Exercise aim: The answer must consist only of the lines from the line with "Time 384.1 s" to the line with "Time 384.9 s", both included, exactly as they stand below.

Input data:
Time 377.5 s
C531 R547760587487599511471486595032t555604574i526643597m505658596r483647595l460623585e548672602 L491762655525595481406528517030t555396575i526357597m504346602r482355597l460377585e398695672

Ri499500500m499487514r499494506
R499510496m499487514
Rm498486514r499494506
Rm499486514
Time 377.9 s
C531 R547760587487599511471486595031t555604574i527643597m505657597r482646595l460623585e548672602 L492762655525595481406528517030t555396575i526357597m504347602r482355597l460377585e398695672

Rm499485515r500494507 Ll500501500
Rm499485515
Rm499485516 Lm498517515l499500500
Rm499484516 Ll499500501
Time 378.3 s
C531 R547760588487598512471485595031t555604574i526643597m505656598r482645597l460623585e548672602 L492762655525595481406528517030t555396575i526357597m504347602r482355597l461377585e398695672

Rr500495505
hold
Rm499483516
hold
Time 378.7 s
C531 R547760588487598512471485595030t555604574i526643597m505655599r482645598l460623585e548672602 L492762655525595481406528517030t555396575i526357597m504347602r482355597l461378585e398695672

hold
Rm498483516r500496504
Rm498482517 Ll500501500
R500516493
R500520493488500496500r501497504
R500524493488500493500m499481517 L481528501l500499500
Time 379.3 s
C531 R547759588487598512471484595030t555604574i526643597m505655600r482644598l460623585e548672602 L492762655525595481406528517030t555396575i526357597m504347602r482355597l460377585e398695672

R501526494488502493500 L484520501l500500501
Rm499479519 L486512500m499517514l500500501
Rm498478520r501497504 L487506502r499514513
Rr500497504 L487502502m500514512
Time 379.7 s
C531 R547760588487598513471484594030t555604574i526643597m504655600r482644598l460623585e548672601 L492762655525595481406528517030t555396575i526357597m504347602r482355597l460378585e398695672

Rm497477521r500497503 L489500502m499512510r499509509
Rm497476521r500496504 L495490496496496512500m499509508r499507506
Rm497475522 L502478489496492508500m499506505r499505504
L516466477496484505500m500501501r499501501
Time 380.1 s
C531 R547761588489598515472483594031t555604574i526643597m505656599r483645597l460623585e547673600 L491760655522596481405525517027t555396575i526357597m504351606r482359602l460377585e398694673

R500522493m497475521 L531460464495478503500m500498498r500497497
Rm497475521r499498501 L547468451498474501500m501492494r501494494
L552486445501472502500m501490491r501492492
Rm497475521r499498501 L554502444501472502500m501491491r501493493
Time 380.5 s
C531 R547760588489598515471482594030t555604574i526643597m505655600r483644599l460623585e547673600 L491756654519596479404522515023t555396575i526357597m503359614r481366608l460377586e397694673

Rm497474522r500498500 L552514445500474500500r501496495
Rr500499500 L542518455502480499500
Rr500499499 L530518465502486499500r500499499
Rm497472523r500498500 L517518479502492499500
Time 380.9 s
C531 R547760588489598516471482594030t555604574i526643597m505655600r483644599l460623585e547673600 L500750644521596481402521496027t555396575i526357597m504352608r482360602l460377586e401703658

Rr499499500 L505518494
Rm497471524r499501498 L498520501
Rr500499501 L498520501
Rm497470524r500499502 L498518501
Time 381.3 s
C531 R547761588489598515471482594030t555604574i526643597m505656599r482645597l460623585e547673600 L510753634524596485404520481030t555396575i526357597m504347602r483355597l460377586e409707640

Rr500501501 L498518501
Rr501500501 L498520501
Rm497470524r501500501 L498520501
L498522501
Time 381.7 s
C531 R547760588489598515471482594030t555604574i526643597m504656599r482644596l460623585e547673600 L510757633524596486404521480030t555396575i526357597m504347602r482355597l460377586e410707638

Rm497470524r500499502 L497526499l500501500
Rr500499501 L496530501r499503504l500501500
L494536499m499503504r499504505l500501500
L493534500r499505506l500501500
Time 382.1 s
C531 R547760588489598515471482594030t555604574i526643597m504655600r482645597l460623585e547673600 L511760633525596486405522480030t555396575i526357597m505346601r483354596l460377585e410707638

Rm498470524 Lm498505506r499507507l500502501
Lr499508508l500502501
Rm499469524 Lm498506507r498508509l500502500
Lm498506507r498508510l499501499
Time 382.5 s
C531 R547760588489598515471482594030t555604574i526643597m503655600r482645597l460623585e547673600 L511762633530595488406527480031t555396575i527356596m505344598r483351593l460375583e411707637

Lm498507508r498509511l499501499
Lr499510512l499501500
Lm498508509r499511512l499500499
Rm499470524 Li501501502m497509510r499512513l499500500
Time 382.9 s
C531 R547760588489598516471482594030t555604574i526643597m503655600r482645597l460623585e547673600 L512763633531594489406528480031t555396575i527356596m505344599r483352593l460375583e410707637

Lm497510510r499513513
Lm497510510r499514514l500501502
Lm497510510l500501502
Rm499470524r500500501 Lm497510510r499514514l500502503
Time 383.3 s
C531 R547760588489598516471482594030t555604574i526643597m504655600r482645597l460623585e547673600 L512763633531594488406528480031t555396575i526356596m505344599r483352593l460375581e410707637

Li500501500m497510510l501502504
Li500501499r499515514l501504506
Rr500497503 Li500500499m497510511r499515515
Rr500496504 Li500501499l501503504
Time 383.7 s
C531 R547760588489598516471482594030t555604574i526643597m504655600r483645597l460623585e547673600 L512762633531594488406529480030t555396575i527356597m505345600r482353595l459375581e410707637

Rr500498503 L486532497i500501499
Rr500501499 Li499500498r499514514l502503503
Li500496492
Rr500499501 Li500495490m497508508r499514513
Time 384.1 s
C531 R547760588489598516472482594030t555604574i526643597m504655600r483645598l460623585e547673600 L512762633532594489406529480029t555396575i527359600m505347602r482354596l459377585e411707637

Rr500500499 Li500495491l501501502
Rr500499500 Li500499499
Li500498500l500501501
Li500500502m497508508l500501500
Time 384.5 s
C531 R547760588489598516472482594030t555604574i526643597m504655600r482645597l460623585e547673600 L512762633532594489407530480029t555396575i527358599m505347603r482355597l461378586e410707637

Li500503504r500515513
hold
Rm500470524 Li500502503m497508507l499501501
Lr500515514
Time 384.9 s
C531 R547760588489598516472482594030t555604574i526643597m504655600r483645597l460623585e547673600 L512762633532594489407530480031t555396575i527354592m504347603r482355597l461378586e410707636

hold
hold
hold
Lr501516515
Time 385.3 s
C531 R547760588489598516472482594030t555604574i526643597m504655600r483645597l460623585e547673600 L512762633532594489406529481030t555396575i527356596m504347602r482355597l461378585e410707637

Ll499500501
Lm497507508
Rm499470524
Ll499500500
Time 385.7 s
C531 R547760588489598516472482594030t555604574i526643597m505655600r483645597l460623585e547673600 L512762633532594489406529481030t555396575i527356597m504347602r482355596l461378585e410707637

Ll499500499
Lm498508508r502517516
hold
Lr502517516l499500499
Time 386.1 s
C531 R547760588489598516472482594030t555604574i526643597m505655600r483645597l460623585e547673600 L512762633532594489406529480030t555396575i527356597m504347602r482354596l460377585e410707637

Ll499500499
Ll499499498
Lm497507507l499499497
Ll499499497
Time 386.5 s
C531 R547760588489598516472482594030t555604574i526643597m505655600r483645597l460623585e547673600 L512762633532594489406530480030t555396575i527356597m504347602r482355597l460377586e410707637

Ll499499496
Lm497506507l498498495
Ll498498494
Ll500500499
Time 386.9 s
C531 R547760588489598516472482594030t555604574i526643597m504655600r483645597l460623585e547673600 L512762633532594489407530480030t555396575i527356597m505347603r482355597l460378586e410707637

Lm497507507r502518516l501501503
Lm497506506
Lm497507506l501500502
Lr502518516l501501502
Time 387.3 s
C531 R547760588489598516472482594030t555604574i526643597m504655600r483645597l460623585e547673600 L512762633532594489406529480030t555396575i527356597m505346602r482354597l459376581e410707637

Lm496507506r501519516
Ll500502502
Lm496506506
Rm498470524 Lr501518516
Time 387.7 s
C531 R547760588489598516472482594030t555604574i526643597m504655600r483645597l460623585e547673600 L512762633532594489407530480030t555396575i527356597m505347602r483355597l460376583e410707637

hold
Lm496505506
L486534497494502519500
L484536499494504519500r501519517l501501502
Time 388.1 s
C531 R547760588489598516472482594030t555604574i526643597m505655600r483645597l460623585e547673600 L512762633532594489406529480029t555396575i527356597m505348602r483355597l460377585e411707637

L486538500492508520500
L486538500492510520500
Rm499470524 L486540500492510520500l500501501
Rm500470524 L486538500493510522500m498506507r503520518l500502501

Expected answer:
Time 384.1 s
C531 R547760588489598516472482594030t555604574i526643597m504655600r483645598l460623585e547673600 L512762633532594489406529480029t555396575i527359600m505347602r482354596l459377585e411707637

Rr500500499 Li500495491l501501502
Rr500499500 Li500499499
Li500498500l500501501
Li500500502m497508508l500501500
Time 384.5 s
C531 R547760588489598516472482594030t555604574i526643597m504655600r482645597l460623585e547673600 L512762633532594489407530480029t555396575i527358599m505347603r482355597l461378586e410707637

Li500503504r500515513
hold
Rm500470524 Li500502503m497508507l499501501
Lr500515514
Time 384.9 s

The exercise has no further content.